Cambodia is one of the most biodiverse countries in South East Asia with many globally significant populations of mammals. The nocturnal and often shy habits of many species spanning large areas at low densities makes traditional surveying methods difficult. Camera traps have thus been a useful tool to monitor biodiversity and many have been set up by the Wildlife Conservation Society (WCS) in Cambodia to gain insight into elusive species. A wealth of images and data have been captured over two decades providing a large resource of important biological information on species distribution and relative abundance for large and small mammals as well as birds.
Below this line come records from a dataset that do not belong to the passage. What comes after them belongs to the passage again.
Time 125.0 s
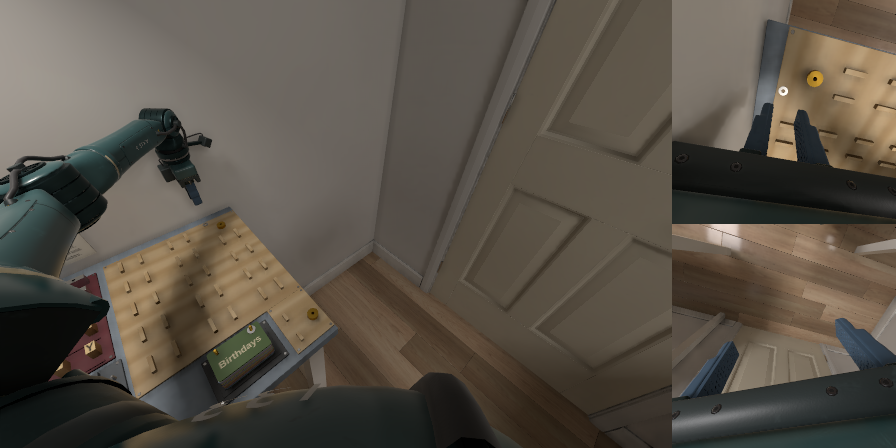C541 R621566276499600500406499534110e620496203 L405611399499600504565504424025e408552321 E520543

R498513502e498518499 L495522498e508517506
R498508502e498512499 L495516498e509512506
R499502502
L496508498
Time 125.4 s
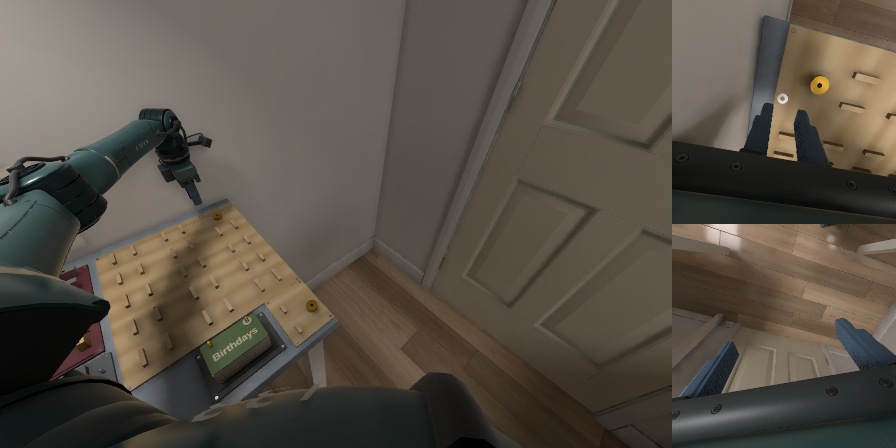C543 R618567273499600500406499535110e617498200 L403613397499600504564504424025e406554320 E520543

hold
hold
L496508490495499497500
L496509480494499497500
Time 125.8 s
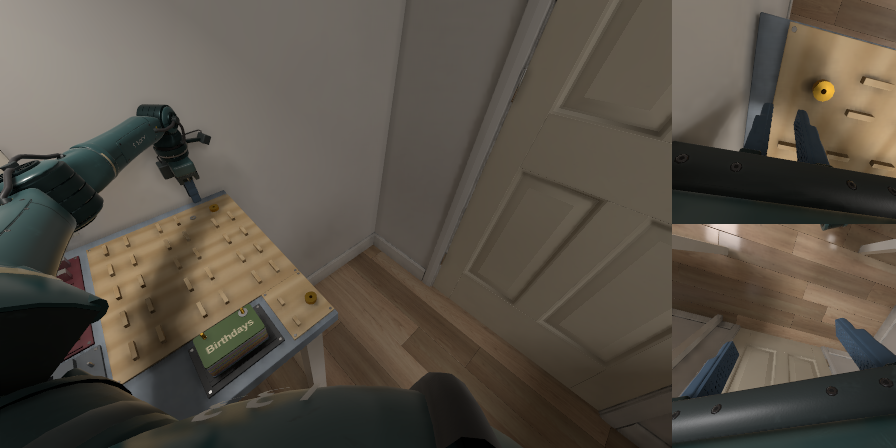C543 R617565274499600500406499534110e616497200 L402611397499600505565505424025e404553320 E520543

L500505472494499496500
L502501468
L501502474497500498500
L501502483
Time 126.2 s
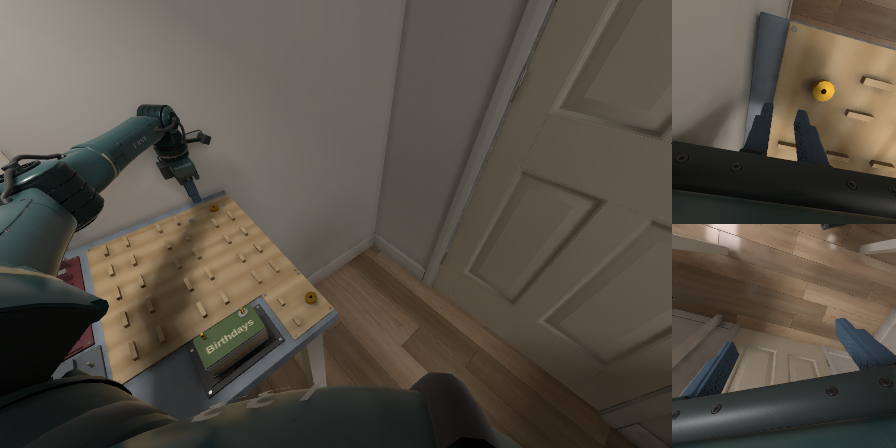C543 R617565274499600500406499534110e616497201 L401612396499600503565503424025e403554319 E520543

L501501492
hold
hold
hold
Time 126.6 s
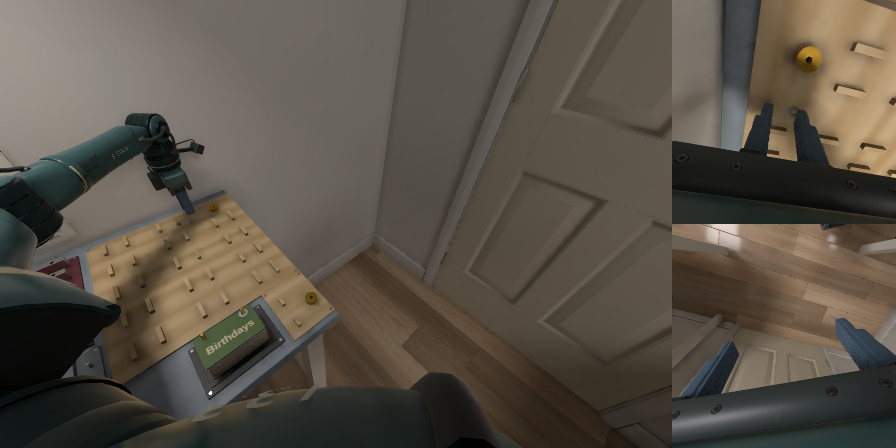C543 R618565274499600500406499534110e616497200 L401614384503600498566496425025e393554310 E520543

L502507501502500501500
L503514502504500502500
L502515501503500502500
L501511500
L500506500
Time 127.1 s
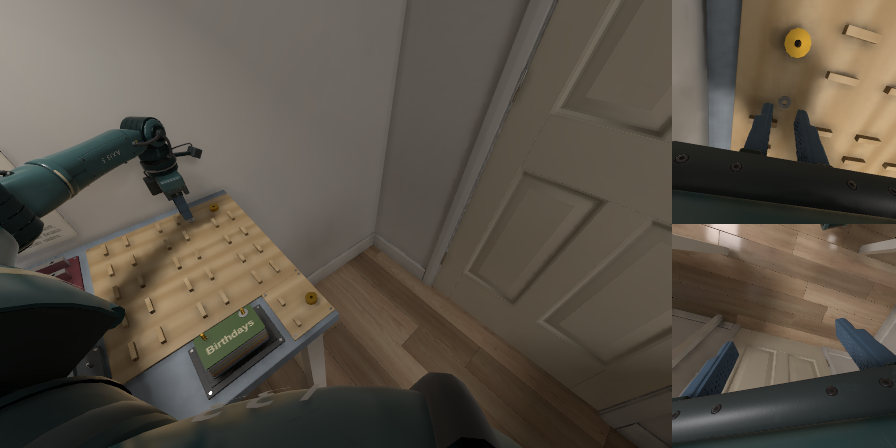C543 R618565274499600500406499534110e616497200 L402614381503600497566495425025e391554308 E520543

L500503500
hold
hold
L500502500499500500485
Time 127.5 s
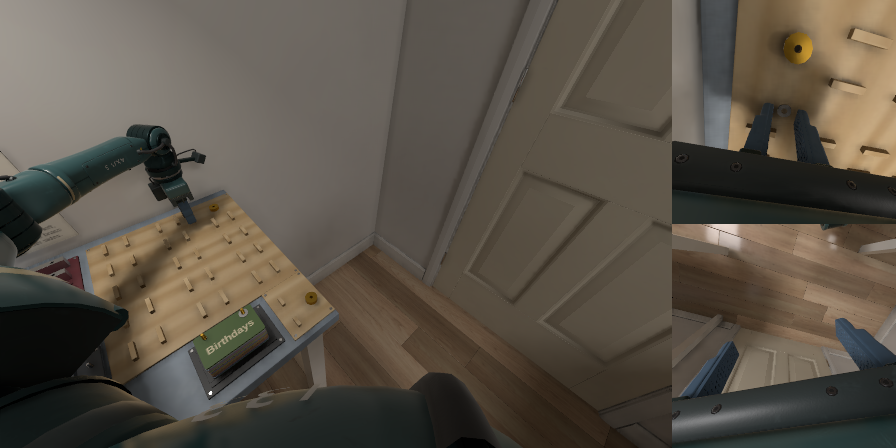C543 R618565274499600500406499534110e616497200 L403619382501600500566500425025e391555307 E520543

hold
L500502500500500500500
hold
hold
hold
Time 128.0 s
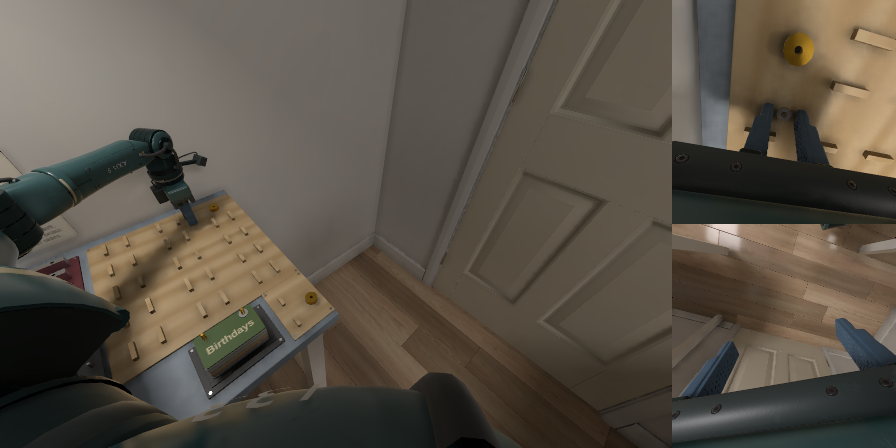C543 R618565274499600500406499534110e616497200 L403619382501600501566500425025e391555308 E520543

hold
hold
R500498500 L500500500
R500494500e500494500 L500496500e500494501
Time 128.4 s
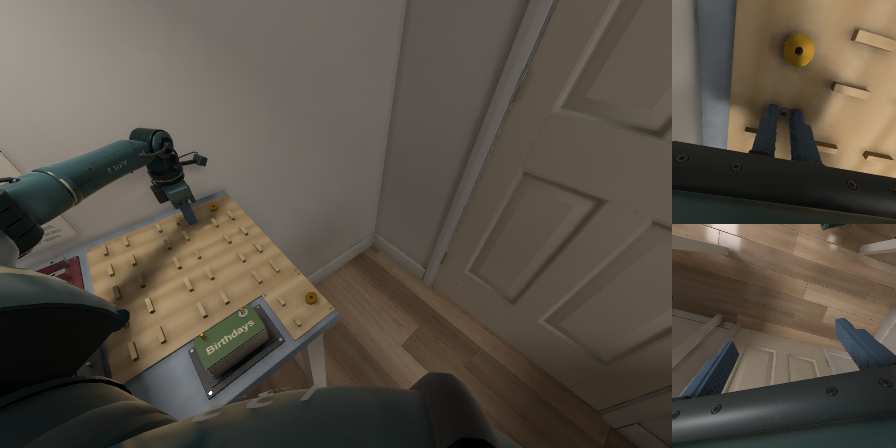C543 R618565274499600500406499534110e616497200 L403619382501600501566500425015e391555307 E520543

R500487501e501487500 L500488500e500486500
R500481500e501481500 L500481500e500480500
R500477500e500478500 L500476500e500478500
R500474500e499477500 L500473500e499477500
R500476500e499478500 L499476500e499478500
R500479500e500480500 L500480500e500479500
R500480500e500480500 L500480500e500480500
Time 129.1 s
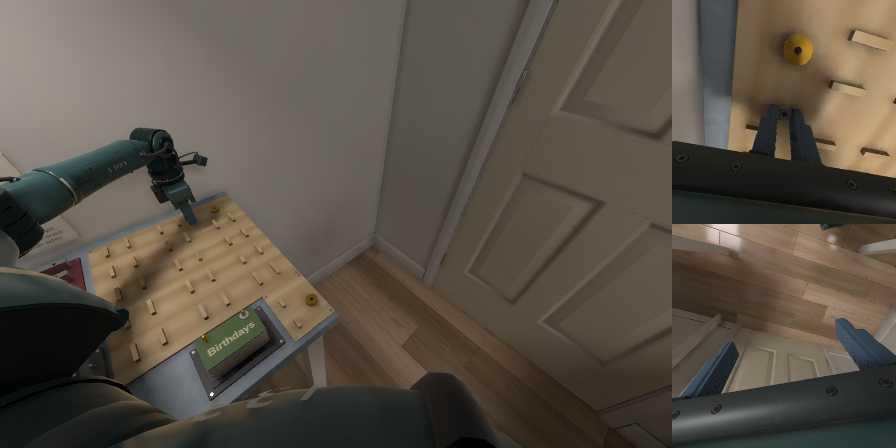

This project will galvanize the camera trap data initiated in 2001 and create an effective and appropriate system allowing access for future aggregate analysis and outreach. With multiple projects across many protected areas collecting a large number of images, data management is an important issue. Recently, 15,000 film-based camera trap images were digitized and indexed. The next phase of this work is the indexing of an estimated 75,000 digital camera trap images. Once completed, and with the full film and digital collection collated into an appropriate and dedicated system, this rich, long-term dataset can be used in an array of monitoring and ecological studies.
Conducted by WCS staff and supported by School for Field Studies (SFS) students, the data processing, indexing and standardization progressed well during the first half of the project, with more than 75,000 images processed, resulting in 16,500 standardized species occurrence records at mid-term reporting.
In the second half of the project, temporal coverage was expanded from 2001–2015 to include data from 2016–2018, and by the end of the project 295,285 images had been processed, resulting in 16,710 occurrence records, covering 79 specifies across four major landscapes being derived and published on GBIF. As of July 2019, the number of occurrence records had increased to 21,439.
This data will also be published on Wildlife Insights, the dedicated camera trap data management solution identified to collate and centralize the collection of data, which is now planned for release following completion of the project.
In addition to the activities undertaken, the project team has raised within WCS Cambodia the conversation of data publishing outside of camera trap data and making data more publically available. This capacity has subsequently supported other and wider discussions.
Moving forward the next steps for the project are the adoption of the Wildlife Insights and staff training in its usage. Additional occurrence records are also expected to be derived using Wildlife Insights, and through location data and other missing data from older records.